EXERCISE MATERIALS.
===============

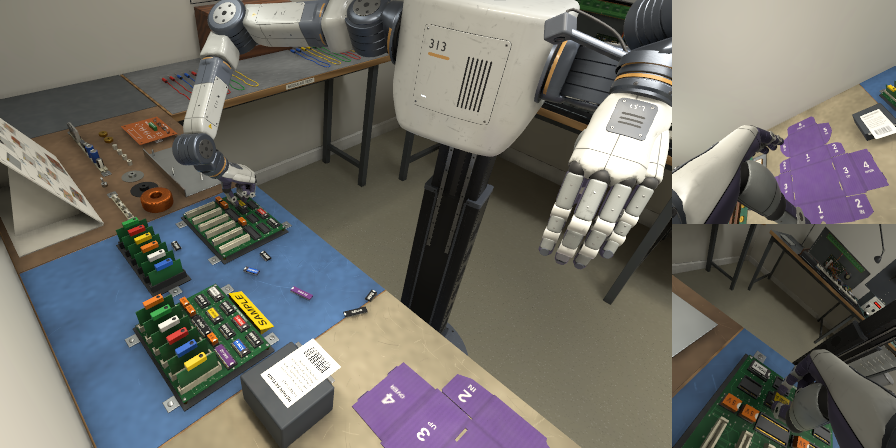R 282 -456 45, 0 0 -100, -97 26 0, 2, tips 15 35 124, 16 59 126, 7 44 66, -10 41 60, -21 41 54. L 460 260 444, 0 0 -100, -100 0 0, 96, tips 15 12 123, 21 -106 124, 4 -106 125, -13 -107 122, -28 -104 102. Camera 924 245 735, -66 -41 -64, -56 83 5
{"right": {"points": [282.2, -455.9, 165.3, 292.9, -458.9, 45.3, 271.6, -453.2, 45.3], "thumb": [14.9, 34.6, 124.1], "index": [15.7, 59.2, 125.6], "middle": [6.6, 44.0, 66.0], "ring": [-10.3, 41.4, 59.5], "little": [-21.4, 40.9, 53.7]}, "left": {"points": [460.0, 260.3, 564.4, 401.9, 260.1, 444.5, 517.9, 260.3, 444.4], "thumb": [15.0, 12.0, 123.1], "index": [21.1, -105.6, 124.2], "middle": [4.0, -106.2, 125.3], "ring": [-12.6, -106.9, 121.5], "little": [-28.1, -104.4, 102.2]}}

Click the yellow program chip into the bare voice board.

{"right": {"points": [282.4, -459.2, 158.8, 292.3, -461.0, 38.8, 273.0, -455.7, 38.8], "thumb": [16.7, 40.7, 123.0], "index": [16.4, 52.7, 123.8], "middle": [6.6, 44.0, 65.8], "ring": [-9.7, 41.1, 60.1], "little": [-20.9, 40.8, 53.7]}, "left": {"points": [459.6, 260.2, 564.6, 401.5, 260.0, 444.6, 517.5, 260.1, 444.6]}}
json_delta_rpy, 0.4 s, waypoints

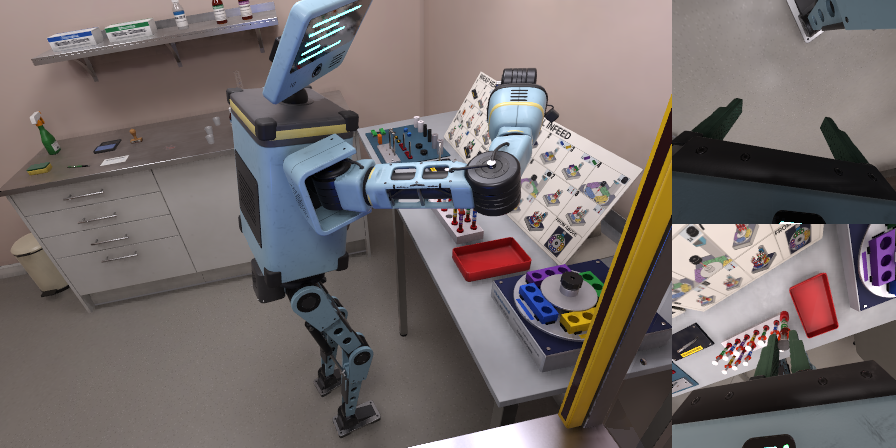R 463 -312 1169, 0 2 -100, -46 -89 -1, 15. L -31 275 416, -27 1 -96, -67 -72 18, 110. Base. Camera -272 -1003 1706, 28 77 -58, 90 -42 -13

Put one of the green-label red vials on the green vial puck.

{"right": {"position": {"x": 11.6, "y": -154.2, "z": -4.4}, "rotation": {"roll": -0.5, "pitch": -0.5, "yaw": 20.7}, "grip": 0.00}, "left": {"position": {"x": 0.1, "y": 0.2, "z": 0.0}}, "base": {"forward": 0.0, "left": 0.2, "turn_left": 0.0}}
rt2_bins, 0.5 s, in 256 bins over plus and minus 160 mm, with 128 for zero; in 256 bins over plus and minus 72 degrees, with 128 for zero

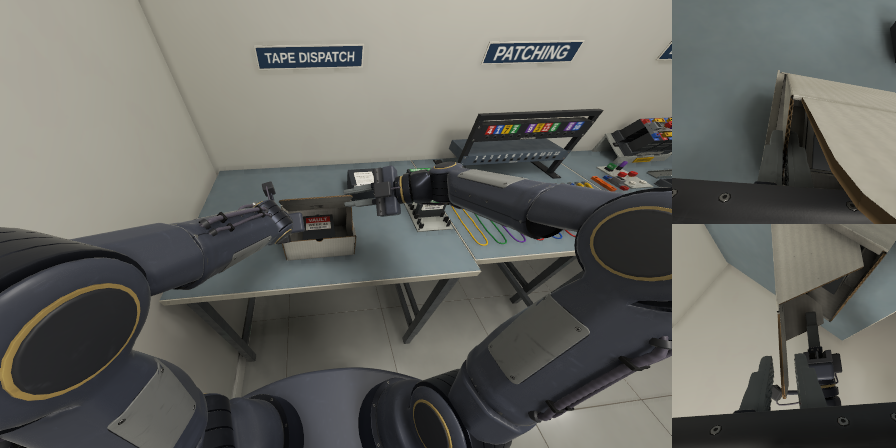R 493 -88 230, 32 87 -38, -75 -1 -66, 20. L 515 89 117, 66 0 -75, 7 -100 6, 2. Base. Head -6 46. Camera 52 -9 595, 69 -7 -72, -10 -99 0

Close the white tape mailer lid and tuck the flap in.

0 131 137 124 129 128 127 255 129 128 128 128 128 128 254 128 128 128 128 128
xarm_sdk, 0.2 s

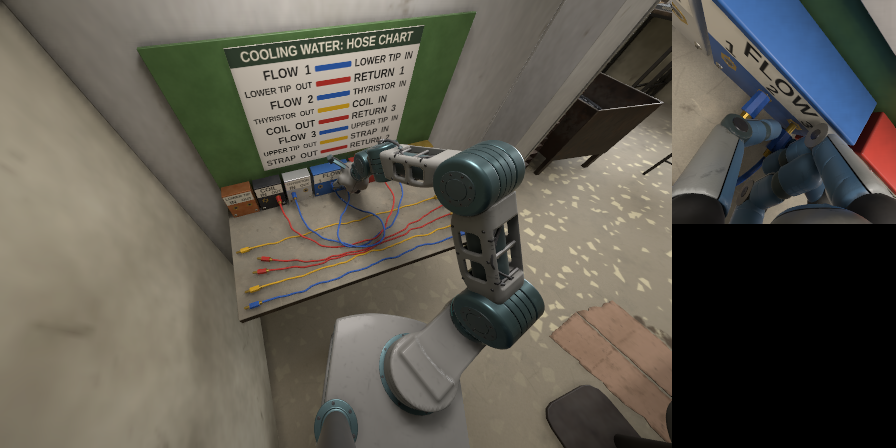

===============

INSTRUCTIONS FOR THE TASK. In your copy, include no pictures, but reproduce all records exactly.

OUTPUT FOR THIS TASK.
R 282 -456 45, 0 0 -100, -97 26 0, 2, tips 15 35 124, 16 59 126, 7 44 66, -10 41 60, -21 41 54. L 460 260 444, 0 0 -100, -100 0 0, 96, tips 15 12 123, 21 -106 124, 4 -106 125, -13 -107 122, -28 -104 102. Camera 924 245 735, -66 -41 -64, -56 83 5
{"right": {"points": [282.2, -455.9, 165.3, 292.9, -458.9, 45.3, 271.6, -453.2, 45.3], "thumb": [14.9, 34.6, 124.1], "index": [15.7, 59.2, 125.6], "middle": [6.6, 44.0, 66.0], "ring": [-10.3, 41.4, 59.5], "little": [-21.4, 40.9, 53.7]}, "left": {"points": [460.0, 260.3, 564.4, 401.9, 260.1, 444.5, 517.9, 260.3, 444.4], "thumb": [15.0, 12.0, 123.1], "index": [21.1, -105.6, 124.2], "middle": [4.0, -106.2, 125.3], "ring": [-12.6, -106.9, 121.5], "little": [-28.1, -104.4, 102.2]}}

Click the yellow program chip into the bare voice board.

{"right": {"points": [282.4, -459.2, 158.8, 292.3, -461.0, 38.8, 273.0, -455.7, 38.8], "thumb": [16.7, 40.7, 123.0], "index": [16.4, 52.7, 123.8], "middle": [6.6, 44.0, 65.8], "ring": [-9.7, 41.1, 60.1], "little": [-20.9, 40.8, 53.7]}, "left": {"points": [459.6, 260.2, 564.6, 401.5, 260.0, 444.6, 517.5, 260.1, 444.6]}}
json_delta_rpy, 0.4 s, waypoints

R 463 -312 1169, 0 2 -100, -46 -89 -1, 15. L -31 275 416, -27 1 -96, -67 -72 18, 110. Base. Camera -272 -1003 1706, 28 77 -58, 90 -42 -13

Put one of the green-label red vials on the green vial puck.

{"right": {"position": {"x": 11.6, "y": -154.2, "z": -4.4}, "rotation": {"roll": -0.5, "pitch": -0.5, "yaw": 20.7}, "grip": 0.00}, "left": {"position": {"x": 0.1, "y": 0.2, "z": 0.0}}, "base": {"forward": 0.0, "left": 0.2, "turn_left": 0.0}}
rt2_bins, 0.5 s, in 256 bins over plus and minus 160 mm, with 128 for zero; in 256 bins over plus and minus 72 degrees, with 128 for zero

R 493 -88 230, 32 87 -38, -75 -1 -66, 20. L 515 89 117, 66 0 -75, 7 -100 6, 2. Base. Head -6 46. Camera 52 -9 595, 69 -7 -72, -10 -99 0

Close the white tape mailer lid and tuck the flap in.

0 131 137 124 129 128 127 255 129 128 128 128 128 128 254 128 128 128 128 128
xarm_sdk, 0.2 s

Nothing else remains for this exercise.